年明けから原子力発電所を巡る不祥事が相次いでいる。

本連載では、科学や科学技術のリアルな姿を通して今の時代を読み解いていく

中部電力浜岡原発(静岡県御前崎市)では、耐震設計に必要な「基準地震動」のデータを意図的に操作し、過小評価していた疑いが発覚した。

また、東京電力柏崎刈羽原発(新潟県柏崎市)では、14年ぶりに再稼働した6号機が、核分裂をコントロールする制御棒のトラブルにより停止した。同原発ではこれまでにも、テロ対策の不備やIDカードの無断使用などの問題が起きている。

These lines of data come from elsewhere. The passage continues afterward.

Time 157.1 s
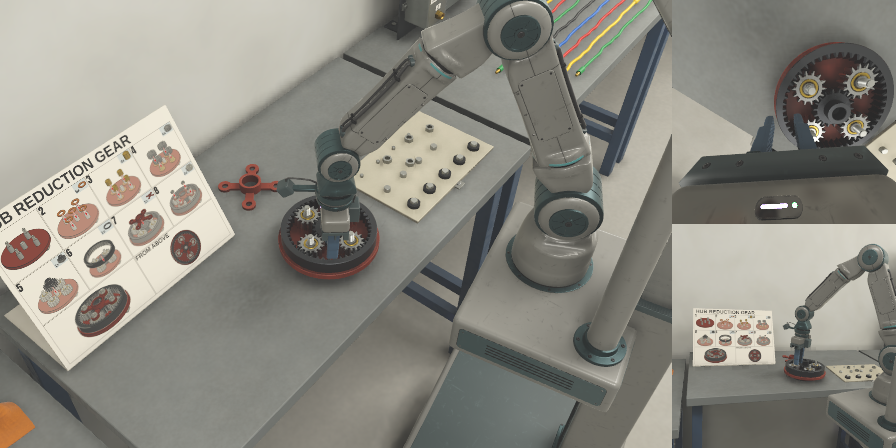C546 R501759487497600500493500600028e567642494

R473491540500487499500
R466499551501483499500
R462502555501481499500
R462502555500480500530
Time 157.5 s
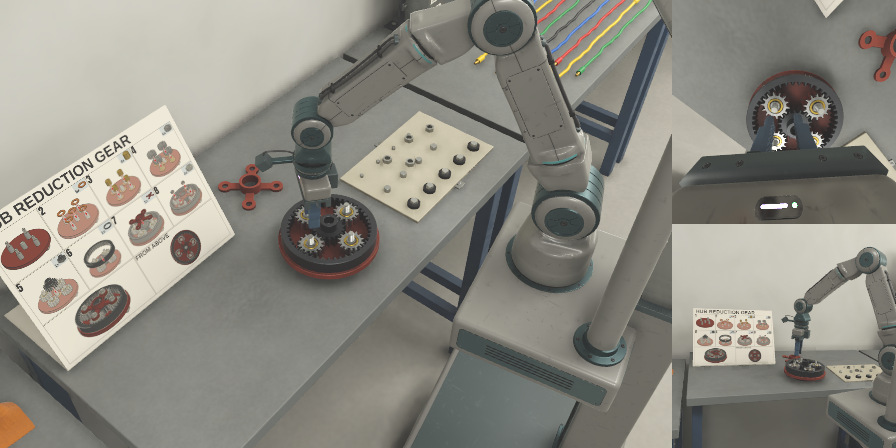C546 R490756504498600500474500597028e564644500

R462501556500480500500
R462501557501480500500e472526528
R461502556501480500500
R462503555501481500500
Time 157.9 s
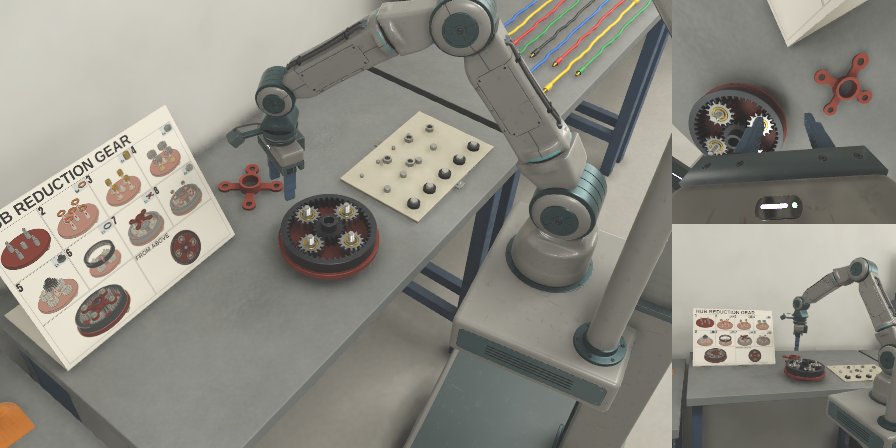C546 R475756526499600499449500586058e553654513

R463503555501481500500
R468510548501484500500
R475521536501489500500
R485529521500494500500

2025年2月に策定された第7次エネルギー基本計画では、福島第1原発の事故後に決まった「可能な限り原子力発電への依存度を低減する」という文言が削除され、原発を「最大限活用する」方針が明記された。にもかかわらず、「活用」の大前提である安全性や運用する電力会社の信頼性に赤信号が灯っている格好だ。

原発回帰への大転換は、果たして正しかったのだろうか。2月8日投開票の衆院選で、エネルギー政策は本来なら争点の1つになるはずだったが、自民党と旧統一教会の癒着問題や裏金議員・候補の公認、高市首相のNHK討論番組欠席といった政策以前の問題が噴出する中、議論は低調だった。

安全性や信頼性に加え、新たな不安要素もある。地球温暖化に伴う気候変動だ。

過去30年で気候に起因する運転停止の頻度が増加

日本ではあまり取りざたされていないが、原発が気候変動に対してかなり脆弱な電源であることは、国際的な専門家コミュニティーではほぼ共通認識になっている。しかもこれは遠い将来の話ではなく、すでに始まっていることだ。気候変動に伴う洪水や熱波、ハリケーン、海面上昇などにより原発が運転停止や出力制限に陥る回数は確実に増えつつある。